Israel has never written its “family chronicle”, its history of the people, as a saga of heroes or a legend of saints. The fact that even inglorious stories of crime, fraud and violence against women are told without being hidden testifies to both a sober sense of reality and human greatness. In not removing sin and failure from one’s history, but confronting it through memory is possible for Israel, because it lives not only its present but also its past before the face of YHWH. The dark sides of the family history do not hide the physical, the psychological, and the socially legitimized violence against women, which often leads Christians to take an arrogant and defensive positions towards these texts. If the victims’ cry is not passed on, then one must always be careful, because there is a very real risk that their experiences of suffering could succumb to marginalisation and oblivion.

There are oppressive words in the Hebrew Bible, which should not be masked with any embellishment. If, as is repeatedly emphasized in the stories about Israel’s beginnings, YHWH takes the side of marginalized and abandoned women, then these texts should be read as “dangerous memories”. Today, these stories can give women the certainty that their marginalisation is illegitimate and that there is not a theory -no matter how word-rich-, with which it should be justified either. YHWH’s plan with Israel is often better represented by the actions of women than by those of men. What is recounted in chapters one and two of the Book of Exodus may be an example of this, but also in the stories of Rebecca and Ruth it is evident too. These are women who realise YHWH’s plans, for a life in communion with him, more adequately than men in their environment do.
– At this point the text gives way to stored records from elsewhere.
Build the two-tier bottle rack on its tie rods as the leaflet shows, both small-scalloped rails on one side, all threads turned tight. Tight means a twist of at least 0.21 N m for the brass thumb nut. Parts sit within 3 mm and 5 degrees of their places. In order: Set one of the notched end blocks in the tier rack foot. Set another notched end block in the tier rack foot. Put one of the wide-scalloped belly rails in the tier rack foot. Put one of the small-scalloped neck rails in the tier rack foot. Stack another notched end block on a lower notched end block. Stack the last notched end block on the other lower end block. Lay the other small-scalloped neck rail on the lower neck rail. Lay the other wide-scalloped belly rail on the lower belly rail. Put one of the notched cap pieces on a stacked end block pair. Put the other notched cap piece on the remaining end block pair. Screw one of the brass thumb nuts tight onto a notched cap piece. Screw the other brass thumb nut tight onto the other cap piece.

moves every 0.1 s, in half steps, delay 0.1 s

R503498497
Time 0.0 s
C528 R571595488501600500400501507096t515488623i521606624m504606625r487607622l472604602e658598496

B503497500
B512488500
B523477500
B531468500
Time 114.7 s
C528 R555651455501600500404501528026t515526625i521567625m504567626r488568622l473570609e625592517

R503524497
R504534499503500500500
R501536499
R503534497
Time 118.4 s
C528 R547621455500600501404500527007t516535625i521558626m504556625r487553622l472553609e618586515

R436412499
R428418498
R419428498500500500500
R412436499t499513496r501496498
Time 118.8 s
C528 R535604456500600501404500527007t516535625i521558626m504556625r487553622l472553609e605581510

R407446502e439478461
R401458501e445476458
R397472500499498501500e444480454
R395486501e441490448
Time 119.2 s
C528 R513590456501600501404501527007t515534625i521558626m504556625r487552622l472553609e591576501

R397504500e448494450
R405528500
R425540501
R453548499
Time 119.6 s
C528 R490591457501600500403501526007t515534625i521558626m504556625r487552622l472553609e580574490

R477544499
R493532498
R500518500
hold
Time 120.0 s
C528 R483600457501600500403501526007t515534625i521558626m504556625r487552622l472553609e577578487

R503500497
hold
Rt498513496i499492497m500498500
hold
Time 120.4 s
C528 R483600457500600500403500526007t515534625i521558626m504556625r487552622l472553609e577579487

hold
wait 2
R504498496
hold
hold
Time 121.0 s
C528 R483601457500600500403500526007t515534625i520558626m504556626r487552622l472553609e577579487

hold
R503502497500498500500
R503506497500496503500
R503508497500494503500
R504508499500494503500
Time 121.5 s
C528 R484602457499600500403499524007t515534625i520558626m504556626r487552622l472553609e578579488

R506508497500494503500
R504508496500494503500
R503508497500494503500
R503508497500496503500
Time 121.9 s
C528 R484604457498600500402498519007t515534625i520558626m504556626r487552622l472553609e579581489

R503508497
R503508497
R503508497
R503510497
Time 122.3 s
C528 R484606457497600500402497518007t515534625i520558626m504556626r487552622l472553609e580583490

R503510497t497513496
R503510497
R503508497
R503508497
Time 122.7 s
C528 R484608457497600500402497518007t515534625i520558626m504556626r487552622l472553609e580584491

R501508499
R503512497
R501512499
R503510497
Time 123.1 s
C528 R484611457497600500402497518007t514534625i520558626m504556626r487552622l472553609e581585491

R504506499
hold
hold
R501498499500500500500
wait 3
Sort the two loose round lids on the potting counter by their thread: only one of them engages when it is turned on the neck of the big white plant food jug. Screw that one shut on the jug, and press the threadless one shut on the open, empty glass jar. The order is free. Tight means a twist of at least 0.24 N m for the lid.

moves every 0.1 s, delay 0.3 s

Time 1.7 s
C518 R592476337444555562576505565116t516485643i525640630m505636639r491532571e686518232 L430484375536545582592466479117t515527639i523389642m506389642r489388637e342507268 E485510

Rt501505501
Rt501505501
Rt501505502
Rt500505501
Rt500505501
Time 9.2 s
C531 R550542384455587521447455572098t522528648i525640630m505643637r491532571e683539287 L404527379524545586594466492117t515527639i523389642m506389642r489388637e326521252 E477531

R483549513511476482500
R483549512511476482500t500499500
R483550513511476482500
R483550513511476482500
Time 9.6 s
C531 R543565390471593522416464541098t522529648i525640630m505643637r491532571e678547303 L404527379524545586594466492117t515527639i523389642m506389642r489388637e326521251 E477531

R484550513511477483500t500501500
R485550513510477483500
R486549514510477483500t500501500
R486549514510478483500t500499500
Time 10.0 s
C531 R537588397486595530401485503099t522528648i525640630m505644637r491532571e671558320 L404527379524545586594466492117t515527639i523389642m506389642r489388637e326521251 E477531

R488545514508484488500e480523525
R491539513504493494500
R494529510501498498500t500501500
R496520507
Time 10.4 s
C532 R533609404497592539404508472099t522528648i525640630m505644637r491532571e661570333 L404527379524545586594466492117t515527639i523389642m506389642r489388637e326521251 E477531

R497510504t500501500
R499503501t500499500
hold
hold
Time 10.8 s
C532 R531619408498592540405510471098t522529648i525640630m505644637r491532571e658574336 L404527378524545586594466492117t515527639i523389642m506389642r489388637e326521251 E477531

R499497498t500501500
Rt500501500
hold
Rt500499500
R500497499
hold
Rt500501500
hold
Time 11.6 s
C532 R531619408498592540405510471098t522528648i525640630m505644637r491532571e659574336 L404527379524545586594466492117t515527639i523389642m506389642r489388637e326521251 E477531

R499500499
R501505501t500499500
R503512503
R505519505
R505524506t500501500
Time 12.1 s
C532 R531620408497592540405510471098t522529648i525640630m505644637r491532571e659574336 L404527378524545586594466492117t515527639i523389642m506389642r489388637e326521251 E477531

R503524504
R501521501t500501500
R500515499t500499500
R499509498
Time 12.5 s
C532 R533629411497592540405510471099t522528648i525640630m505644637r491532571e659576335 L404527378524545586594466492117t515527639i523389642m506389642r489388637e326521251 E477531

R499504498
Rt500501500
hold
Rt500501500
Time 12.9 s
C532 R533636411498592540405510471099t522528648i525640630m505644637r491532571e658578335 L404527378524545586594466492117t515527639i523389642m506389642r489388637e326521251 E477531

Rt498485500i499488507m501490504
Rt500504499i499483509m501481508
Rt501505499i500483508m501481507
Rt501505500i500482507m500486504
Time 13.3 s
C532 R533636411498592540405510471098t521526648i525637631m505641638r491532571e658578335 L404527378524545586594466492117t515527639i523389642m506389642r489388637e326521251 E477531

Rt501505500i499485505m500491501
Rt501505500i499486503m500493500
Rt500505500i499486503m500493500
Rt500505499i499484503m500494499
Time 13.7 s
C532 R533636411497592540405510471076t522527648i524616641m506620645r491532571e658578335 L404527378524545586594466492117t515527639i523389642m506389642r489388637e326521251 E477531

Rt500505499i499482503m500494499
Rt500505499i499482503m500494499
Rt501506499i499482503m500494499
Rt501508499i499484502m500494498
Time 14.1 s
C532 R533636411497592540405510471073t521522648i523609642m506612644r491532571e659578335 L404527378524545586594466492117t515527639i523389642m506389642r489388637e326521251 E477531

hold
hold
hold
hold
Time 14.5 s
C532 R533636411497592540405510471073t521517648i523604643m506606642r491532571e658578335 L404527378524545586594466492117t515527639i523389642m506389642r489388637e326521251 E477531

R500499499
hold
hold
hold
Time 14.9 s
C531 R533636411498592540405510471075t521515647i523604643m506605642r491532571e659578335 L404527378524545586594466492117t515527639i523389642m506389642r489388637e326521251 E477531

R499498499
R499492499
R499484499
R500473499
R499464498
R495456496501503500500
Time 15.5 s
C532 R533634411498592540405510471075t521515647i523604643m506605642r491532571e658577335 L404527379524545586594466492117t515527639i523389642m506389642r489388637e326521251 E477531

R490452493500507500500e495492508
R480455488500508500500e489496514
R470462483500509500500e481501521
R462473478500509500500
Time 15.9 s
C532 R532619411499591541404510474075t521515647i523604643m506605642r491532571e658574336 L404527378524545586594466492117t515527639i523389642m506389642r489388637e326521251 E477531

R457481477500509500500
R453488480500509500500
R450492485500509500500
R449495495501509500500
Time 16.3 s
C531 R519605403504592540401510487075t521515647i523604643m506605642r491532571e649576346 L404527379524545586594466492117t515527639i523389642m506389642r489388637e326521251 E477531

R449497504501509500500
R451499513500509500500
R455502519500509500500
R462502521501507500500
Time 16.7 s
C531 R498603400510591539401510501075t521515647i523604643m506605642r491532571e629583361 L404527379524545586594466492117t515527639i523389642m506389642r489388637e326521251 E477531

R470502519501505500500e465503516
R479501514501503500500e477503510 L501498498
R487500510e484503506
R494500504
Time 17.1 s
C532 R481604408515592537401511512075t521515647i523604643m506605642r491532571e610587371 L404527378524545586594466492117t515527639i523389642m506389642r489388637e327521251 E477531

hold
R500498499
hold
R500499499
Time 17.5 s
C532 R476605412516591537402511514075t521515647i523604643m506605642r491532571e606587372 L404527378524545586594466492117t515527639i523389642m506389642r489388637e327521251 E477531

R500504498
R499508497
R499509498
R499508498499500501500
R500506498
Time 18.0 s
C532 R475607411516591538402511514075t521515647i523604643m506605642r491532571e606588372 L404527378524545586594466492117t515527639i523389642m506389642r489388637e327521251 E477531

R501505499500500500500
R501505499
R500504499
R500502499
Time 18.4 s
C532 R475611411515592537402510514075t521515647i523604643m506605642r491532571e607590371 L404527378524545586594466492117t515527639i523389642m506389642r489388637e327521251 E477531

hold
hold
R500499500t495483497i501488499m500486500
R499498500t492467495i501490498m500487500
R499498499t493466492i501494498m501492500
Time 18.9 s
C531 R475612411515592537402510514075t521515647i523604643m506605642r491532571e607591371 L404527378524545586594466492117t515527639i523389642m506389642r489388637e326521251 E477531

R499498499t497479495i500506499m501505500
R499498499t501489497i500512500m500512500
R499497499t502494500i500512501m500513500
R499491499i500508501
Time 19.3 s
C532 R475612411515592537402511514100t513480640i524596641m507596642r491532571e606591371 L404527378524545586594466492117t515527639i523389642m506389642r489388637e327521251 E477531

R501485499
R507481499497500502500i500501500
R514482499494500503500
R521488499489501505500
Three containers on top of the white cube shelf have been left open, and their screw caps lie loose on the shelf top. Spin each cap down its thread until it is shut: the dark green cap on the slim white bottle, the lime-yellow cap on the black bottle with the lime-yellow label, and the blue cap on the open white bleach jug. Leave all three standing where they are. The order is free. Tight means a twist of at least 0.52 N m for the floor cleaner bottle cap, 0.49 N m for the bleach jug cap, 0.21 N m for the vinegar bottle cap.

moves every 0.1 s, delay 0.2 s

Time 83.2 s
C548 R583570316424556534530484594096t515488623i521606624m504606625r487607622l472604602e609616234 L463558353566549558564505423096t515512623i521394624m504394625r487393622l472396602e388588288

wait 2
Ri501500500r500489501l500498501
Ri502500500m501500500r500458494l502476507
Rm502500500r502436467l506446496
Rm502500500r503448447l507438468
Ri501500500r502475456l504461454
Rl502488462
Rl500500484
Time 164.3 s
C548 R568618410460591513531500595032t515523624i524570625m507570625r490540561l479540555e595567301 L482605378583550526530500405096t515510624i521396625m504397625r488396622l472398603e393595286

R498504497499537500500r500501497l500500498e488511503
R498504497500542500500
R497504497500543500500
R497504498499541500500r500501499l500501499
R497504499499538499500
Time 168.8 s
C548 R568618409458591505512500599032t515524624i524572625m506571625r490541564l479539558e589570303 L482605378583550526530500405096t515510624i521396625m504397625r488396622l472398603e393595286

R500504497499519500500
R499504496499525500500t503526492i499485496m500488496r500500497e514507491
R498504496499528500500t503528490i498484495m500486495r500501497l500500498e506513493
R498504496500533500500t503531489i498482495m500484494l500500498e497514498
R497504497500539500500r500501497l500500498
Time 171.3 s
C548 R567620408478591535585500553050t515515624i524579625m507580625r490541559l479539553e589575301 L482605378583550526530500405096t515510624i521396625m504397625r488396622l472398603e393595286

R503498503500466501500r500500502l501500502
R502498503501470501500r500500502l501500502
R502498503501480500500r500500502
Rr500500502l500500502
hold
It is plain to see that the authors of the Bible know that the history of men is only half of the whole and reflects only a part of God’s history with humanity. The authors make the voices of women heard and illustrate the history of the people of Israel with their God with people of both sexes. In doing so, they did not pander to the idea of the “stronger sex”; even when the language narrows the focus onto the patriarchs, the theology told there goes in a different direction.

Abraham cannot fulfil the divine promise with just any woman. Sarah is the one from whom the promised son is born. She is as much the recipient and bearer of the promises as her husband. YHWH does not accept Sarah’s double denial as wife, a denial by which Abraham abandons her. He rescues the woman from her husband’s “clever” plan and restores her to her rights each time. However, YHWH is not blindly partial in favour of the one who carries the promise. When Sarah becomes the one who oppresses her slave Hagar, He takes the side of the weakest against her. With his saving promises, he also makes Hagar the promise-bearer.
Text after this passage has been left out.